5.3 Generalization bias

If participants use structural knowledge about the sequences when constructing times of events, then we might expect biases in their behavior: Errors in constructed event times could be non-random. Specifically, when constructing the time of one specific event, participants could be biased in their response by the times of the events from other sequences at that sequence position. This would indicate that knowledge about the other sequences in generalized to influence specific mnemonic constructions, resulting in a bias.

Quantify relative time of other events

To explore whether structural knowledge about general time patterns biases the construction of event times, we assessed errors in remembered event times.
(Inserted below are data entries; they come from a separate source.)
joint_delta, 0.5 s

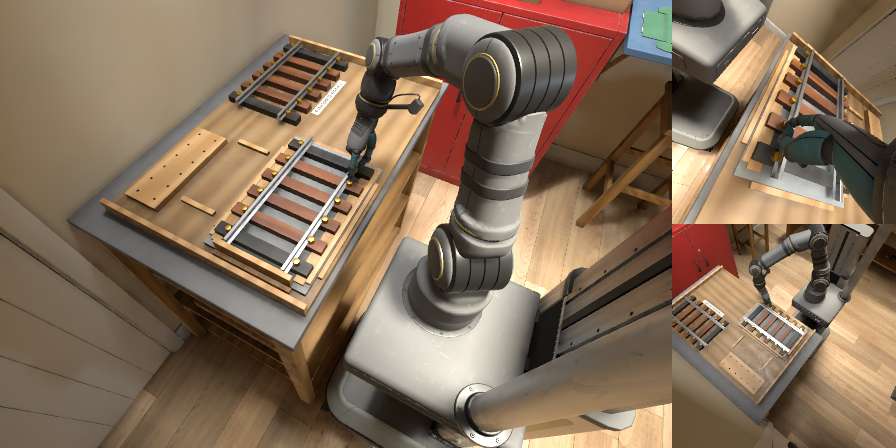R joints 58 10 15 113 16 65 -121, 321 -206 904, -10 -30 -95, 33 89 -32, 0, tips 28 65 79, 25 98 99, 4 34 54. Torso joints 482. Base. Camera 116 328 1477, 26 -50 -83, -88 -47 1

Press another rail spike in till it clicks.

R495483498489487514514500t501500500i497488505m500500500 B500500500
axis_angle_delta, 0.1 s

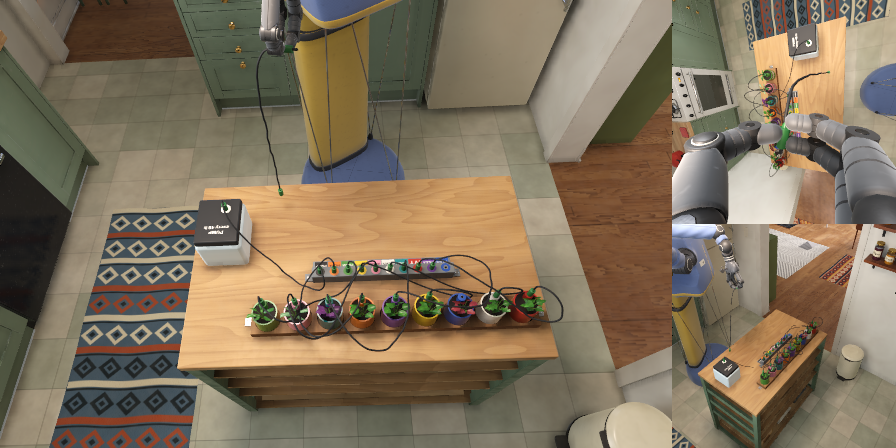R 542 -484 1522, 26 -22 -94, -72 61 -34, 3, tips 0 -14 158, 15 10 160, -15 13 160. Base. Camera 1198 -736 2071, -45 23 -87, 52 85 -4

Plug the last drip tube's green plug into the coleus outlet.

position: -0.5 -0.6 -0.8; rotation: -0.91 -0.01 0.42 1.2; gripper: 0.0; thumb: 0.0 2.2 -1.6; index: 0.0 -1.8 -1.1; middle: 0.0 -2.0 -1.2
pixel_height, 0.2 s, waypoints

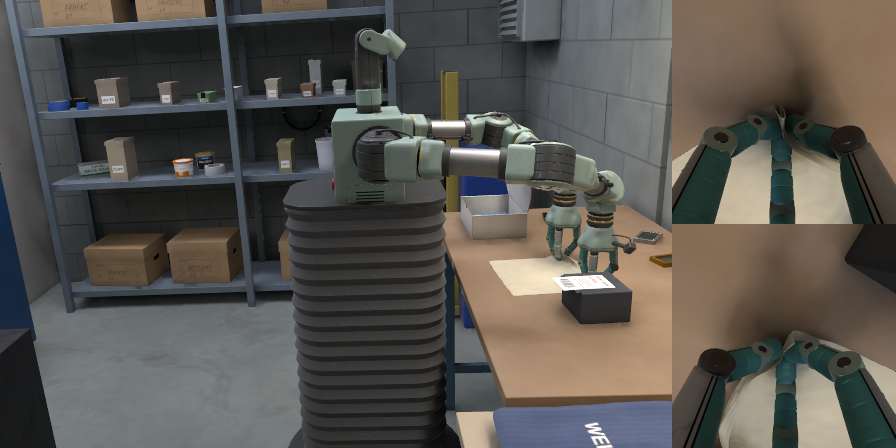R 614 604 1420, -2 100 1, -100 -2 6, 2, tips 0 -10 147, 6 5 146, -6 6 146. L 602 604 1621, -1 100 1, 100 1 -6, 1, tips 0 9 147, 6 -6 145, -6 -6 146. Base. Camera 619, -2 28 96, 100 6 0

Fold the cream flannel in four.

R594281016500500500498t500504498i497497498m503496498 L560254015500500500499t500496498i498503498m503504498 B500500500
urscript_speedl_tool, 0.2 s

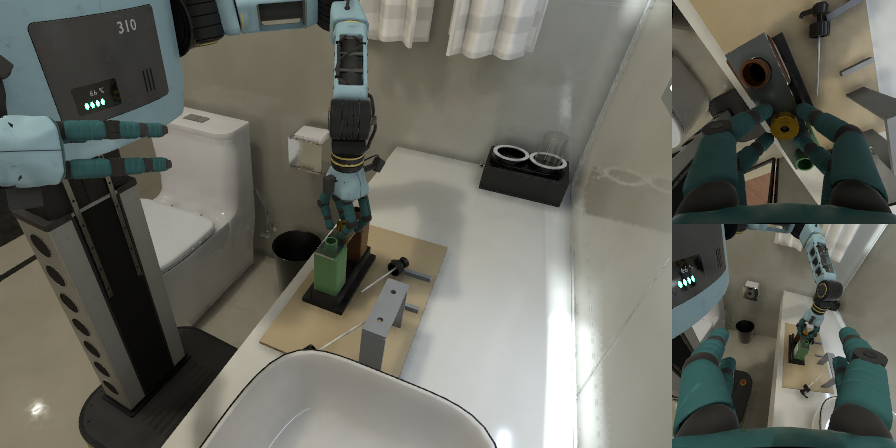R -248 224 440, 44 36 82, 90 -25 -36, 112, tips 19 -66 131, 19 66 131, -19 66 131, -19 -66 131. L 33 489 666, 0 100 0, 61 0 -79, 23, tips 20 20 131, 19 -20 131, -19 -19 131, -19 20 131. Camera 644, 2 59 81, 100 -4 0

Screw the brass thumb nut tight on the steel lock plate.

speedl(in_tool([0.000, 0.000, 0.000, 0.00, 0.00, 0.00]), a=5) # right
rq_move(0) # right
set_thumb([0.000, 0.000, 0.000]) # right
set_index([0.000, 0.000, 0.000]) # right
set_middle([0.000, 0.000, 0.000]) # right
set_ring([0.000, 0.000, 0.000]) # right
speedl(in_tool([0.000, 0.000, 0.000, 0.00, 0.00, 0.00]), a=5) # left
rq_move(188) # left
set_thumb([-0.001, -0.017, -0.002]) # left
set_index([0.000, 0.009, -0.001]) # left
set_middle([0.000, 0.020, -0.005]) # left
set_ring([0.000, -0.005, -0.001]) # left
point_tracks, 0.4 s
Specifically, when constructing the time of one specific event, participants could be biased in their response by the times of the events from other sequences at that sequence position. For each event, we quantified the average time of events in the other sequences at the same sequence position (Figure 8A). For example, for the fourth event of the first sequence, we calculated the average time of the fourth events of sequences two, three and four.

To test for such a bias, we quantify, for each event, the relative time of the other events at that sequence position. We then calculate by how much virtual time each individual event time deviates from the average virtual time of the other events at that sequence position (e.g. the difference in virtual time for event 1 from sequence 1 compared to the average virtual time of events 1 from sequences 2-4). We do this so that positive values of this relative time measure indicate that the other events happened later than the event of interest.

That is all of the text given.